Public Administration in Belarus: A Story of Dysfunction

Belarusian Vice Prime Minister Mikhail Rusy (on the right)

On 29 March, President Alexander Lukashenka held a meeting dedicated to the accession of Belarus to the World Trade Organisation (WTO). Belarus has enjoyed observer status in the organisation since 1993, and every few years proclaims it will speed up the accession process.

However, as Belarus’s economic reforms falter, a final deal remains elusive. The March meeting was intended to expedite accession, but it also served as a solemn reminder that Belarus may never join the WTO at all.

WTO accession is just one of many issues that Belarusian authorities have wrestled with for decades, without any clear outcome.

Certainly, Belarus as a country has made some progress. When visiting Minsk today many foreigners discover that the Belarusian capital is not that different from other Eastern European capitals. One can dine at a good restaurant, visit an art gallery, and call an Uber to return to a comfortable hotel.

The city is suited for a middle-income economy, authoritarianism notwithstanding. Comparisons to increasingly dysfunctional post-Soviet neighbours Russia and Ukraine make Belarus seem like a part of Europe.

And yet when it comes to public administration, Belarus remains in many respects just as dysfunctional. According to the 2014 Indicator of Quality of Governance, public governance in Belarus ranks lower than in Ukraine and only slightly better than in Russia.

Of zombie enterprises and abandoned school reforms

Belarusian authorities have sustained a litany of unprofitable enterprises when it would be more economical to simply halt their activity. For instance, the state budget has financed JSC Kamvol, a loss-making synthetic fibre producer, for more than 15 years, when the cheaper option would be to shut it down and issue a 10-year salary to its employees.

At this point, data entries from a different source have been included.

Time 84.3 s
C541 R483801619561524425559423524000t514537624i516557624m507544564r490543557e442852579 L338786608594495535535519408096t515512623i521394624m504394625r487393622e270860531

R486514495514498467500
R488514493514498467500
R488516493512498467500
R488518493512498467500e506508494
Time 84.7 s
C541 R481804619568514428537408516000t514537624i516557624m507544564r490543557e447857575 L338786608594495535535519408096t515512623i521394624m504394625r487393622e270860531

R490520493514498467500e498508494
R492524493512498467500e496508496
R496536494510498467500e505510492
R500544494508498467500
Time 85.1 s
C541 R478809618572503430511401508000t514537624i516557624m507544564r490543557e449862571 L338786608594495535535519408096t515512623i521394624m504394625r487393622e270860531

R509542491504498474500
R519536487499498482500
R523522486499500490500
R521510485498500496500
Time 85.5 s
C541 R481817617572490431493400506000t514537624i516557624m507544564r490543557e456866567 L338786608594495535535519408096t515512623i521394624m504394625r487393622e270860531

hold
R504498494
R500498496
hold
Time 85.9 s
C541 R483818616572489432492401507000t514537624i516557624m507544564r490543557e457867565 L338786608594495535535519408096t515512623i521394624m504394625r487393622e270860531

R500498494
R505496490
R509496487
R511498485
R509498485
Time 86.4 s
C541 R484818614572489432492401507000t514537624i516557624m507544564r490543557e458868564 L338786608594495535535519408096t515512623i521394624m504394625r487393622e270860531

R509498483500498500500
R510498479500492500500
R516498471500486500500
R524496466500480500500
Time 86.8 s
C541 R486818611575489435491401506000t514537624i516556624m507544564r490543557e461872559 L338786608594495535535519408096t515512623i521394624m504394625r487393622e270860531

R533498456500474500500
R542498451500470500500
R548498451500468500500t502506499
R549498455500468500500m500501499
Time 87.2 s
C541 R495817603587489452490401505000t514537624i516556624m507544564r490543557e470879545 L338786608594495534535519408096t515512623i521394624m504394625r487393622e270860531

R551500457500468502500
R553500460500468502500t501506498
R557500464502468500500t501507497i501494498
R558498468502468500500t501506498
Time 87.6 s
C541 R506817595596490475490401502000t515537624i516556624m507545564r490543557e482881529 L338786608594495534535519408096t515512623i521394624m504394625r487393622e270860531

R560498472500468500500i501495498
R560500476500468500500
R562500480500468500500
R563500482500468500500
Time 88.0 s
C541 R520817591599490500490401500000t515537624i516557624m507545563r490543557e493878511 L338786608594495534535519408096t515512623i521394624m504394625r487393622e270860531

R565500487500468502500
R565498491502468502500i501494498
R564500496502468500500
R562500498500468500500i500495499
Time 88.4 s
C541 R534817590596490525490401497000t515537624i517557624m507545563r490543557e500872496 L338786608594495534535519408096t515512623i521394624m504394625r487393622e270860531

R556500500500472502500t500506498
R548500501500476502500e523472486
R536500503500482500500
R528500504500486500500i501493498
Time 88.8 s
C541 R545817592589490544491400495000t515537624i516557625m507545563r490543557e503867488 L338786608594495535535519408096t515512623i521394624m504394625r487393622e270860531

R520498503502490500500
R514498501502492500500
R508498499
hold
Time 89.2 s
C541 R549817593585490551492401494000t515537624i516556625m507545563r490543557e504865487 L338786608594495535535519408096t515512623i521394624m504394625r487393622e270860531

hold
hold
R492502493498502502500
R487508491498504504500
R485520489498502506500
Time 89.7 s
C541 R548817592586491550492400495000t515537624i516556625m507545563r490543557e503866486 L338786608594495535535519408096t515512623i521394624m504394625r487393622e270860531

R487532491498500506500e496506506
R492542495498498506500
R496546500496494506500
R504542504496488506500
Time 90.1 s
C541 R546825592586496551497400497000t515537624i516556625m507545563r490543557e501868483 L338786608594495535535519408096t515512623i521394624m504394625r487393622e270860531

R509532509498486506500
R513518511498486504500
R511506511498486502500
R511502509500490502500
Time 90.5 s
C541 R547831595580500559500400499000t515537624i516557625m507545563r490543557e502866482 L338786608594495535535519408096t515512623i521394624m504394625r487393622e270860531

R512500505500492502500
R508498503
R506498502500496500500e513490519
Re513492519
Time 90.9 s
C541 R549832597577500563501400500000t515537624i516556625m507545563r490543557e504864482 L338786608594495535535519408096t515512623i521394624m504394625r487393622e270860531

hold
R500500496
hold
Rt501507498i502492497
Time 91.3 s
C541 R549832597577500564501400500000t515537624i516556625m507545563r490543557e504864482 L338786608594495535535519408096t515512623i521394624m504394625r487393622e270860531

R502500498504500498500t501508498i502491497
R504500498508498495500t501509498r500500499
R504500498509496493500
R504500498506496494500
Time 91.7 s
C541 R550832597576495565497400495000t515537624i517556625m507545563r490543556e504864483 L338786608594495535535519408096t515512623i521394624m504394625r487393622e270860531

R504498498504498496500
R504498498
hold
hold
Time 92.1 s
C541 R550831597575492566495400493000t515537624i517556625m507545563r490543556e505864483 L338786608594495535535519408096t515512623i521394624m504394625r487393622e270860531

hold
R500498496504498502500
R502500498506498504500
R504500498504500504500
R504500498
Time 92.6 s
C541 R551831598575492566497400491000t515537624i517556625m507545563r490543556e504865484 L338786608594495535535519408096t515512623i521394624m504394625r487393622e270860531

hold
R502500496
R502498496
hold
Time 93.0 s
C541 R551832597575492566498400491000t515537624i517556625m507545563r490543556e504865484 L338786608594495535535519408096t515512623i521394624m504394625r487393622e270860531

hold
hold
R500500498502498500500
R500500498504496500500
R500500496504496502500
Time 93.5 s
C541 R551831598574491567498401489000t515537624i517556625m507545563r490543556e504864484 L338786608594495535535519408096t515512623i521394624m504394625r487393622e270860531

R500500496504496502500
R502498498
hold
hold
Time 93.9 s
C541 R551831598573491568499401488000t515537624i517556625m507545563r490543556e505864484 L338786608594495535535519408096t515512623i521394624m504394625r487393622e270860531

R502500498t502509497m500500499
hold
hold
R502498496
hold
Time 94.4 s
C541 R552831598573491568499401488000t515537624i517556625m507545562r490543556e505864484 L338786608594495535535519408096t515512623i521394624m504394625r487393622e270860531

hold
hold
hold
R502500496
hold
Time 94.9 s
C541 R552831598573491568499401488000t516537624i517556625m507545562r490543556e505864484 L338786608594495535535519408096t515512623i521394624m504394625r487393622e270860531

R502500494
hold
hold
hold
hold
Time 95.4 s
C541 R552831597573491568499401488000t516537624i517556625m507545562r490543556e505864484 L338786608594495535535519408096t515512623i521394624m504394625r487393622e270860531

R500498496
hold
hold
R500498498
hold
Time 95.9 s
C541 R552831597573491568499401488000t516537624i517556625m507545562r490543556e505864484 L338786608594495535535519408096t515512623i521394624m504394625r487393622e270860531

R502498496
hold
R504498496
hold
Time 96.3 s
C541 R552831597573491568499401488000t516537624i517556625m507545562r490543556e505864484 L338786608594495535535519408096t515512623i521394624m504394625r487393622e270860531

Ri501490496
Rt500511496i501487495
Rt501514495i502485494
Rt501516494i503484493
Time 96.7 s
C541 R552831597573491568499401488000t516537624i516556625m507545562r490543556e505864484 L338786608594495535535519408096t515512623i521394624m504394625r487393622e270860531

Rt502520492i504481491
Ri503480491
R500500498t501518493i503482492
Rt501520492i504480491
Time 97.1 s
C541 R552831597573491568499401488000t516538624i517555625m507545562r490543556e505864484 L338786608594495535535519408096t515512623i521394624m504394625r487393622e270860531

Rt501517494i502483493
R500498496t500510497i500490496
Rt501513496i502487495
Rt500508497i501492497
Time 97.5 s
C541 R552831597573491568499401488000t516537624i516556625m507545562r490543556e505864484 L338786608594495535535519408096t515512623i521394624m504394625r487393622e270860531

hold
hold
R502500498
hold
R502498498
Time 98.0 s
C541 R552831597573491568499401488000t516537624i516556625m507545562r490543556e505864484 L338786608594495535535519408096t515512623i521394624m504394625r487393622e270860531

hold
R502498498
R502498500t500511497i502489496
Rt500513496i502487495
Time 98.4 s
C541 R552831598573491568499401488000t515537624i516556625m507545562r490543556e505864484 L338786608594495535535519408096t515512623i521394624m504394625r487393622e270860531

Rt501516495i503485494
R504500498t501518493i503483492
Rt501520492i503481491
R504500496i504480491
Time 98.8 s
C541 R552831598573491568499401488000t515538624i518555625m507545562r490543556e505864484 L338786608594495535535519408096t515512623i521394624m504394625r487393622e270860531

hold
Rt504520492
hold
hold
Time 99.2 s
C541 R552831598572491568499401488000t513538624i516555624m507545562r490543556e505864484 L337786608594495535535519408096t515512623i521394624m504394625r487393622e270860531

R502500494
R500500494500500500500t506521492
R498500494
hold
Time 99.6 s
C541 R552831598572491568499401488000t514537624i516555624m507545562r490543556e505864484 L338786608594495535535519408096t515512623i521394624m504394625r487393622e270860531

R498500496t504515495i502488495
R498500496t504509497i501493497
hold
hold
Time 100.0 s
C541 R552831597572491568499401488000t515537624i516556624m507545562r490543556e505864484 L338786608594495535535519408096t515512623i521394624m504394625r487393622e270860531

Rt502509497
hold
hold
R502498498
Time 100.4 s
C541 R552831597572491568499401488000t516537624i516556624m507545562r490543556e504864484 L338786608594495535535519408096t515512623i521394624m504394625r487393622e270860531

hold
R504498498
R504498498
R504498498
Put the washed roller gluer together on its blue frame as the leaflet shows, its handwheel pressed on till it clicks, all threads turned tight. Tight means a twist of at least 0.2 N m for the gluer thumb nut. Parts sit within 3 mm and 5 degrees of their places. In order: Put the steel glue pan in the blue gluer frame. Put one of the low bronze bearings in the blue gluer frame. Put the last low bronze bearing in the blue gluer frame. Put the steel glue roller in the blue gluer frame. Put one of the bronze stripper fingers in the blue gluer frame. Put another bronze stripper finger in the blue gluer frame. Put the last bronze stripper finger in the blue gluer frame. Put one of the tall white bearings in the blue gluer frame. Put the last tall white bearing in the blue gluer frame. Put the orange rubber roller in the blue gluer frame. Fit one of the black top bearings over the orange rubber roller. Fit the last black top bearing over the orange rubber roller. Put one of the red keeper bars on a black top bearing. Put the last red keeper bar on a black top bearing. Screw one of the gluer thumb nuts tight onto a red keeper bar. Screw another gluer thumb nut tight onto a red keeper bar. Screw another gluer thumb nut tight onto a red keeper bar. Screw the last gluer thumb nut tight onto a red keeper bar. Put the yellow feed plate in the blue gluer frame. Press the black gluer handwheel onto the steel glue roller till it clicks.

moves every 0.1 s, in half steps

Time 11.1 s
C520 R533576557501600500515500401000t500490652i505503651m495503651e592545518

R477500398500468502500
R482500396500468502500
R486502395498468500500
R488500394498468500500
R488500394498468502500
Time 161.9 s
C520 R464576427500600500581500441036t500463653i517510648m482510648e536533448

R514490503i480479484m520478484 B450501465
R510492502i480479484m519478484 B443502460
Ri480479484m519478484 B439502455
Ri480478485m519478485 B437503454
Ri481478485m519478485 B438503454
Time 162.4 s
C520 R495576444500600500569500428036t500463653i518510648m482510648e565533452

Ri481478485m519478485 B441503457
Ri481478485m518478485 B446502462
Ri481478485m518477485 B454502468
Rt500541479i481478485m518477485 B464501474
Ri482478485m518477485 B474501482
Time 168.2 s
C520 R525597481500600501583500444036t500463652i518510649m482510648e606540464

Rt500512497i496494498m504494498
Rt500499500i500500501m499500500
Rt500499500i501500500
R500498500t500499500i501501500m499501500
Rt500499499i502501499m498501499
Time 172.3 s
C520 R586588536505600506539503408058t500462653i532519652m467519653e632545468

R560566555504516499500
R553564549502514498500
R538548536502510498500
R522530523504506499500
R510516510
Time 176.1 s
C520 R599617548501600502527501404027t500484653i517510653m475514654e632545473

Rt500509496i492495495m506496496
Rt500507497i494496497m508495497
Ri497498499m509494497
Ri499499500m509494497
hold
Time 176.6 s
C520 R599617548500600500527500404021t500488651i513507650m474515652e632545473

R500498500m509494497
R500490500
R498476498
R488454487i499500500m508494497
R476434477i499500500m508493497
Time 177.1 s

Process often takes precedence over outcome. If a loss-making company continues to operate, officials can continue drawing funds from the budget.

In another example, the state invested over $1 billion into “modernising” cement and woodworking industries, but these businesses continue to generate losses. Recently, a flax factory in the small town of Liakhavichy used public funds to purchase new equipment, only to discover that it did not fit into the factory building.

Many officials refuse to accept the reality that state programmes fail no matter how much public largesse is poured into them. According to Deputy Prime Minister Uladzimir Siamashka, in 2005-2010 alone, Belarus spent $42 billion on the revival of Belarusian villages, with little to show for it. Research by the National Academy of Sciences reveals that more than two-thirds of the rural population do not want their children to live in a village.

In Belarus’s chaotic system of public administration, it is never entirely clear who makes decisions or how those decisions are implemented. For example, in the area of education reform, the number of school years was briefly raised from 11 to 12 years, but within just one generation was reverted to 11 years.

At the beginning of 2015, the Minister of Education recommended that Belarusian history be taught in the Belarusian language because “talking about our own history in another language is wrong.” And yet, his proposal was never implemented, possibly because the idea caused a nervous reaction in the Russian-speaking media.

Who is to blame for dysfunctionality?

During the 2000s, immense Russian energy subsidies helped smooth over Belarus’s structural flaws. That is not the case anymore – last year Belarus’s GDP contracted by 4%, and the slide has continued into 2016. Now it is becoming clear that few steps were taken in relatively good times to lay a foundation for the future.

As Lukashenka’s economic advisor Kiryl Rudy puts it, “there is always some wishful thinking embedded in the economic plans. An unexpected rise in oil prices or a sudden strengthening of the Russian rouble.” Current government programmes that are supposed to deal with the crisis are just iterations of previously ineffectual programmes. And despite the inordinate power concentrated in Lukashenka’s hands, the authorities remain inert even in times of crisis.

Indeed, in the absence of free elections, there are few newcomers to the ruling class and unelected officials can afford to make unrealistic promises. The head of the National Academy of Sciences of Belarus, Uladzimir Husakou, recently suggested that the Belarusian economy will expand by 8-8.5% this year, although the general consensus is that the recession will continue unabated. The poor quality of government elites is a key reason why Belarus in its current state stands little chance of a brighter future.

Where will the current system lead?

Due to the government’s paralysis, its response to the recession has been slow and inadequate. There is a widening gap between Minsk, the relatively prosperous capital, and the rest of the country.

Some manufacturing enterprises, such as television monitor production plants, recently disappeared after years of wasted government funding, while many of the industries that remain, such as machine building, are unprofitable.

Trust in the government is also low. According to a recent poll by the Independent Institute of Socio-Economic and Political Studies, only 20.6% of respondents said they prefer to deposit their savings in Belarusian roubles, and a majority said they mistrusted the main state institutions.

Without reform, Belarus risks wasting its economic potential as the young generation grows older. It will become a country of despair, where low-paid people do not see any future and emigrate. In fact, that process is already underway.

Ryhor Astapenia is a Development Director at the Ostrogorski Centre, and editor-in-chief of Belarusian internet magazine Idea.